He kept her in pleasant conversation, while, with a free, bold hand he sketched the outlines of her face.
“I shall want one more sitting,” he said. “I will come to-morrow at this time.”
“Stop a minute,” said Peg. “I should like the money in advance. How do I know you will come again?”
“Certainly, if you desire it,” said Henry Bowen.
“What strange fortune,” he thought, “can have brought them together? Surely there can be no relation between this sweet child and that ugly old woman!”
The next day he returned and completed his sketch, which was at once placed in the hands of the publisher, eliciting his warm approval.
CHAPTER XXIII
JACK OBTAINS INFORMATION
Jack set out with that lightness of heart and keen sense of enjoyment that seem natural to a young man of eighteen on his first journey. Partly by boat, partly by cars, he traveled, till in a few hours he was discharged, with hundreds of others, at the depot in Philadelphia.
He rejected all invitations to ride, and strode on, carpetbag in hand, though, sooth to say, he had very little idea whether he was steering in the right direction for his uncle’s shop. By dint of diligent and persevering inquiry he found it at last, and walking in, announced himself to the worthy baker as his nephew Jack.
“What? Are you Jack?” exclaimed Mr. Abel Harding, pausing in his labor. “Well, I never should have known you, that’s a fact. Bless me, how you’ve grown! Why, you’re ’most as big as your father, ain’t you?”
“Only half an inch shorter,” answered Jack, complacently.
“And you’re—let me see—how old are you?”
“Eighteen; that is, almost. I shall be in two months.”
“Well, I’m glad to see you, Jack, though I hadn’t the least idea of your raining down so unexpectedly. How’s your father and mother and your adopted sister?”

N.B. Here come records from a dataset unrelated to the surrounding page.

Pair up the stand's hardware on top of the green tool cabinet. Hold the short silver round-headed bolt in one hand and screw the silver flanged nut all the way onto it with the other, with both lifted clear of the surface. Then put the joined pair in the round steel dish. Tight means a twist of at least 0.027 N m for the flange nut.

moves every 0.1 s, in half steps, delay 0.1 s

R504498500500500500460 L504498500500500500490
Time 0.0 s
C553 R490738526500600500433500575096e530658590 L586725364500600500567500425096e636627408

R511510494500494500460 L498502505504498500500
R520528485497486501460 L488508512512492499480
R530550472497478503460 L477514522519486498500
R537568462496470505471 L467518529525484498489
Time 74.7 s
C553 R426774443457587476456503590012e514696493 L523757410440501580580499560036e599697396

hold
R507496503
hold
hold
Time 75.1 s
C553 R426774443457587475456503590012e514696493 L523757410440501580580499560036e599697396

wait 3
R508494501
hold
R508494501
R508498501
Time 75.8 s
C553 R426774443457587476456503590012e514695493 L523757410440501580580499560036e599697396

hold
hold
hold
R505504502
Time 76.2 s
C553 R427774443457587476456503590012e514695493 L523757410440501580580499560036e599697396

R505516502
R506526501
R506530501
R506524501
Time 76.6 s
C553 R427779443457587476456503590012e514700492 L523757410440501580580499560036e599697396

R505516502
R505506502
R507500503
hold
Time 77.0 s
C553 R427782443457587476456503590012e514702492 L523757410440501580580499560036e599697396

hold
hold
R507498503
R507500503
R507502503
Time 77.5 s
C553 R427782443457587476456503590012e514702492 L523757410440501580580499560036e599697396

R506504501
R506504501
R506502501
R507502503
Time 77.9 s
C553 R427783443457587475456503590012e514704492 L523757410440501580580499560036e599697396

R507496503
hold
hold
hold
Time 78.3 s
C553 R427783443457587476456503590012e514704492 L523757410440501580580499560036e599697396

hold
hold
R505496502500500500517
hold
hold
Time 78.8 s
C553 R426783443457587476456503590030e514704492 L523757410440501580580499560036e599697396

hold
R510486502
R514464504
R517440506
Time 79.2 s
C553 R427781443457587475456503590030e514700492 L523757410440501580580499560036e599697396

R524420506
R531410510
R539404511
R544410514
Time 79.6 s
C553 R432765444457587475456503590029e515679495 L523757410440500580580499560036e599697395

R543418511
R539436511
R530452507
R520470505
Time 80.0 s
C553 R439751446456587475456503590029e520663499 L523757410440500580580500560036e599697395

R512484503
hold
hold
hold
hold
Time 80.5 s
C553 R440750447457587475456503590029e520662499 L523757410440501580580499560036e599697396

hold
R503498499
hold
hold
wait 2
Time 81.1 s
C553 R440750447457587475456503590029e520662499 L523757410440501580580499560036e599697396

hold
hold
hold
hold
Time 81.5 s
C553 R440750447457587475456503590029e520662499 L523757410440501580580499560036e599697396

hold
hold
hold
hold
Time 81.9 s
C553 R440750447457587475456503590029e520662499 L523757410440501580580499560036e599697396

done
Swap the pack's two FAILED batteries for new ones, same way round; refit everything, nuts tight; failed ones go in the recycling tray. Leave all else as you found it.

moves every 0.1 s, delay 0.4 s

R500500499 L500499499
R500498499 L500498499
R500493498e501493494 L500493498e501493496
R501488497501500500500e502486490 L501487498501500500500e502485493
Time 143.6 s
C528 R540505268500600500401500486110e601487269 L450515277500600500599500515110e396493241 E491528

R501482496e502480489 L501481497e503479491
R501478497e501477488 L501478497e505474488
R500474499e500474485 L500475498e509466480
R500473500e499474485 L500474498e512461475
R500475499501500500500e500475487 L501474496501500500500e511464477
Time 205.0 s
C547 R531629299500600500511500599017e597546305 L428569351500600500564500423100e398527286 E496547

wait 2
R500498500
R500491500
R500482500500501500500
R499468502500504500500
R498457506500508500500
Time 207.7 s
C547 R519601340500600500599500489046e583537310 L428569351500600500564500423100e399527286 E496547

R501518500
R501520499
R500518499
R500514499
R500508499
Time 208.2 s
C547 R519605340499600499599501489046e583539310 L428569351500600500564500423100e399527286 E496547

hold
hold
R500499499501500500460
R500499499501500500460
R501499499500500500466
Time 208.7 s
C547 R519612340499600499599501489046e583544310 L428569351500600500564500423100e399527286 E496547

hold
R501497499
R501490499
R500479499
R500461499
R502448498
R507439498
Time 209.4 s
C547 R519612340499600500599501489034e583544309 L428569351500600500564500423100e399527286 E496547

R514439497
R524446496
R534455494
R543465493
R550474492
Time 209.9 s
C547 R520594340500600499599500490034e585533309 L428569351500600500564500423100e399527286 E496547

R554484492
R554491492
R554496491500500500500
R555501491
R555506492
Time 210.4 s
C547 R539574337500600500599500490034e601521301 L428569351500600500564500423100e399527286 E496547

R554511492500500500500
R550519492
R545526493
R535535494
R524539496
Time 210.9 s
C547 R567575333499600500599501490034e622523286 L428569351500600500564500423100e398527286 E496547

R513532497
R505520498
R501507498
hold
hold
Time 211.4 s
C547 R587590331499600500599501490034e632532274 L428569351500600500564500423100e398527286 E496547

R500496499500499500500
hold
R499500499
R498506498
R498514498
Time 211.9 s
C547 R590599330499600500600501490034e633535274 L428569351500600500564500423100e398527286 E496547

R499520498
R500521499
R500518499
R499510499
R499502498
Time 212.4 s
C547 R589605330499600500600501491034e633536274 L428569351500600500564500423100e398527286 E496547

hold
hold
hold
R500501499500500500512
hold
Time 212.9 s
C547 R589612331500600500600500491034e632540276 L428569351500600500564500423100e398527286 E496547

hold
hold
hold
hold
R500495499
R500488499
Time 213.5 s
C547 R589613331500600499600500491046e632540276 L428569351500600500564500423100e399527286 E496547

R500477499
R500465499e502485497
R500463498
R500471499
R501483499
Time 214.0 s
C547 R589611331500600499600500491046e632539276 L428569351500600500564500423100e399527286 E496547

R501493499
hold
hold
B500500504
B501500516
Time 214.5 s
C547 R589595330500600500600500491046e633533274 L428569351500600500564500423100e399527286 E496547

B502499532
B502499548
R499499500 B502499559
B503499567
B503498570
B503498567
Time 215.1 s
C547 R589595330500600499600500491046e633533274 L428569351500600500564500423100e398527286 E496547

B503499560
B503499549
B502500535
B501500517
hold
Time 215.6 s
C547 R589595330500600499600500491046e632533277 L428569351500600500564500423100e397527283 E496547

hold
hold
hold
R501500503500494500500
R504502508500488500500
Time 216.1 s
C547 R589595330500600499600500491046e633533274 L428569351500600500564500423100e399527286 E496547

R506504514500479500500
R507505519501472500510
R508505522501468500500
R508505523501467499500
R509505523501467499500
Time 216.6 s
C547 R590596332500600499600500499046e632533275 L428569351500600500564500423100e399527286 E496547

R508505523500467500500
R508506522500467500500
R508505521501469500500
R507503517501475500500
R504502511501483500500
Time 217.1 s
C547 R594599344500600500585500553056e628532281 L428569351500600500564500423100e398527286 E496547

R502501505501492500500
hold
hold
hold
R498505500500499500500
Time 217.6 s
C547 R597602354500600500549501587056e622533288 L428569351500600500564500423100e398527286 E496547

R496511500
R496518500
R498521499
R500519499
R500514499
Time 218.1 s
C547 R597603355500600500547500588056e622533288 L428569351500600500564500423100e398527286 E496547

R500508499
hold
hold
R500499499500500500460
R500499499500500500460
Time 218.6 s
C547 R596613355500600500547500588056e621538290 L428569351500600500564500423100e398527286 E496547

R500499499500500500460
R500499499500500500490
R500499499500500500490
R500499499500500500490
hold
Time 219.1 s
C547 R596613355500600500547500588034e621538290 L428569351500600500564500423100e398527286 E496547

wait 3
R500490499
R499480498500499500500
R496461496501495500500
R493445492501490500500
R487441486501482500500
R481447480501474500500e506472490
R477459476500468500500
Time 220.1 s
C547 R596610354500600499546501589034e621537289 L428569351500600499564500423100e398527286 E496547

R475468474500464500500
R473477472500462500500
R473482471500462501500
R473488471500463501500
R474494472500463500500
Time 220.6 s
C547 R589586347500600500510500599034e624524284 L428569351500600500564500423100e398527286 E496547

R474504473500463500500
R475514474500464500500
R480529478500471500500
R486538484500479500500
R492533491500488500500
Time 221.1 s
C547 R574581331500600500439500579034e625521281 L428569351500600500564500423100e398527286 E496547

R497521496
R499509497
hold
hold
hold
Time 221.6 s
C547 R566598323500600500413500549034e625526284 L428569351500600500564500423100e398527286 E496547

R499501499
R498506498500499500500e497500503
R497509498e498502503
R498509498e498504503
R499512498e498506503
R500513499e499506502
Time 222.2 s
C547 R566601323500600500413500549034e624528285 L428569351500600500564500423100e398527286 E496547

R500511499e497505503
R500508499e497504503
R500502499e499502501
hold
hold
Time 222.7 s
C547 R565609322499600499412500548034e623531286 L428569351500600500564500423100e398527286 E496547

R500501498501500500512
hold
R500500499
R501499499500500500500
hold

“Father and mother are pretty well,” answered Jack; “and so is Aunt Rachel,” he continued, smiling, “though she ain’t so cheerful as she might be.”
“Poor Rachel!” said Abel, smiling also. “Everything goes contrary with her. I don’t suppose she’s wholly to blame for it. Folks differ constitutionally. Some are always looking on the bright side of things, and others can never see but one side, and that’s the dark one.”
“You’ve hit it, uncle,” said Jack, laughing. “Aunt Rachel always looks as if she was attending a funeral.”
“So she is, my boy,” said Abel, gravely, “and a sad funeral it is.”
“I don’t understand you, uncle.”
“The funeral of her affections—that’s what I mean. Perhaps you mayn’t know that Rachel was, in early life, engaged to be married to a young man whom she ardently loved. She was a different woman then from what she is now. But her lover deserted her just before the wedding was to have come off, and she’s never got over the disappointment. But that isn’t what I was going to talk about. You haven’t told me about your adopted sister.”